Старуха напугала Глафиру, и она замедлила шаг, пусть пройдет или свернет в ближайший проулок, но та никуда не свернула, а как-то вдруг сразу оказалась рядом и приблизила свое изрытое морщинами лицо. Словно гриб-сморчок, вылезший по весне на болоте, обрел два ярких, в красных окаемках глаза, которые уставились на девушку с недоброй усмешкой.
– Ты кто?
– Я бабушка.
Глафира вдруг поняла, что у нее никогда не было бабушек – ни немки, ни русской. Ладно бы, она их не видела въяве, но и разговоров о них не было в прежней ее жизни. Мать никогда не рассказывала, что у нее в Германии остались какие-то родственники, она полностью растворилась в русской жизни. А может, и говорила что-то, но Глафира по малолетству забыла. И со стороны Бутурлиных она не могла вспомнить каких-либо бабушек, на семейных портретах в гостиной большого дома были изображены только молодые лица.
– А чья ты бабушка?
– Я общая бабушка. Я тебе подсказку принесла. Ты все думаешь, думаешь, вопросы задаешь? А ты вопросы не задавай, ты жизнь слушай. Она тебе и подскажет. Жизнь река, и время река, а ты плыви. Но ты девка беспутная и сумасбродная. Ты все против течения норовишь плыть, а потому много сил зря тратишь.
Старуха повернулась и ходко заковыляла прочь.
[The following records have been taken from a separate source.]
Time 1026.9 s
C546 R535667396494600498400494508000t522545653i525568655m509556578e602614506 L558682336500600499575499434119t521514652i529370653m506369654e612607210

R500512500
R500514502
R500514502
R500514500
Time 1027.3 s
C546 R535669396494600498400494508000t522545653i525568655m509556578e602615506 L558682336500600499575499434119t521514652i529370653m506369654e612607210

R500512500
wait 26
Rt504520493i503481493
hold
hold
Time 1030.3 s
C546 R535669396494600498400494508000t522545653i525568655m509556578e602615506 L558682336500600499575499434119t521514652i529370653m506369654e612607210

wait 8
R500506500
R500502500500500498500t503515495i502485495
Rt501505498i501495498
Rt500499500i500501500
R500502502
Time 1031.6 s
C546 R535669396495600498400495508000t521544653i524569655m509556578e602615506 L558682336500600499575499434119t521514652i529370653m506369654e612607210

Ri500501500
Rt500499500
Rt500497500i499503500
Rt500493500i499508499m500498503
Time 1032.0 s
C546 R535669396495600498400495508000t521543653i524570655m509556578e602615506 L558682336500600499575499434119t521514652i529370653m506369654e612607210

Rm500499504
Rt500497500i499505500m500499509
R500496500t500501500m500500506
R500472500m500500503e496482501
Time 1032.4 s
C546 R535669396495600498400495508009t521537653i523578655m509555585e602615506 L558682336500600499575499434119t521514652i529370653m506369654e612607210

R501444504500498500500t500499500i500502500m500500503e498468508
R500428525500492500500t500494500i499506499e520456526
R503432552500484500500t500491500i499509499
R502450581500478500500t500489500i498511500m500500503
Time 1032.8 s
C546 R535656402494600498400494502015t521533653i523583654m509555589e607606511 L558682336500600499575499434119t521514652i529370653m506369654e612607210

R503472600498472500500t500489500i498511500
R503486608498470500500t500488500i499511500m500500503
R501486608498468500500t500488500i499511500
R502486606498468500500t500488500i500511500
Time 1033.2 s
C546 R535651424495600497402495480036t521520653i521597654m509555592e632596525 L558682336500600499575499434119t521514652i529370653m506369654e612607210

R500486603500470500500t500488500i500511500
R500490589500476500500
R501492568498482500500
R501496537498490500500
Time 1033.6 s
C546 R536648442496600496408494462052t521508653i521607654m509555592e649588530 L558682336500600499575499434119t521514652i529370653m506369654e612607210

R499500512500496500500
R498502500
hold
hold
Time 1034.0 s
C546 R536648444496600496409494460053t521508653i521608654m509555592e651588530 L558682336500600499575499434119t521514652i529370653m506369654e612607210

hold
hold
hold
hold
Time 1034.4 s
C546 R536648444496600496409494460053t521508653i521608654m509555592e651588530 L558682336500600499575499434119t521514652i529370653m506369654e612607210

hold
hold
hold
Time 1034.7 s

Но здесь уже Глафира догнала ее, схватила за жесткое, как кость, плечо.
– Ты, старая, загадками не говори. Ты толком объясни.
– А что тебе объяснять? Ты и сама знаешь.
И вот уже нет улицы, и нет старухи, а вокруг все та же зима. И Глафира бредет заснеженным полем к далекой лачуге. Ломкое будылье цепляется за платье, вой в ушах, и она знает – волки. Глафире обязательно надо дойти до лачуги, иначе беда. И уже нет сил идти, но оконце, освещенное зажженной лучиной, оказывается рядом. Вместо стекол бычий пузырь. Она стучит в него пальцем. Как в барабан, но ее никто не слышит. И потом голос:
– Степку брось, – голос раздается откуда-то с неба. – Не нужен тебе Степка. С ним каши не сваришь. Ты дева бойкая, тебе дело дали, его и верши.
Глафира осмотрелась, пытаясь понять, где прячется старуха, но увидела только, как кто-то цепкой схватил ее за руку. Было больно и безумно страшно.
– Отпусти, старая! – крикнула она беззвучно и проснулась.
Дождь часто стучал по подоконнику. По листьям жасмина и бузины. Глафира улеглась поудобнее. Боль прошла. А ведь старуха права, пожалуй. Степка ей потому не нужен, что дело с наследством мертвое и ей не нужно освидетельствование личности. И забудем про Степку. А дело… какое дело? Непочатый кошель денег, полученных от Отто Виля, лежит за иконой. В другое место его не спрячешь. Февронья в приступе чистоты раз в неделю все поднимает верх дном. Виль поручил Глафире дело, и она будет его исполнять. За последний месяц она только и успела, что с Бакуниным дружбу свесть. А надобно было ему сразу сказать, так, мол, и так, привет вам от немецких братьев. А те братья-каменщики очень заинтересованы в перемене правления в России. И готовы для осуществления этой задачи дать денег. Виват, Павел! А она, дурища, не сказала об этом раньше, потому что неудобно. А теперь вот такое время подошло, что очень даже удобно.
На задворках сознания опять забрезжила мысль о театре. И поступать надо не в русскую, а в немецкую труппу. Имя прекрасной Гретхен будет ей паролем. А потом она с этой же труппой благополучно пересечет границу. А потом будет искать в Германии свою бабушку. Кто знает, может быть, и мать еще жива.
Но это все потом. Не будем раньше времени плыть против течения. Она завтра же пойдет к Федору Бакунину и скажет, так и так… И про вексель не забыть. Она придет и скажет, ты, мол, делай честно свое дело, а мы, честные немцы, тебя в этом поддержим.
Под эти решительные мысли Глафира стала одеваться.
– Альберт, друг мой! Вы как всегда вовремя! И я вам очень рад. Для начала мы заедем к Нарышкину.
– Ах, Федор Георгиевич, вы правильно ко мне обратились. Я ваш искренний друг. Но сегодня. С вашего позволения, мы поедем к Нарышкину чуть позднее. Не удивляйтесь. Нам предстоит важный разговор. Должен сказать, что в основу наших отношений положены, по крайней мере с моей стороны, положены не только дружба, но и дело.
– Какое? – не понял Бакунин. – Иные говорят, что вертеться в свете тяжкий труд.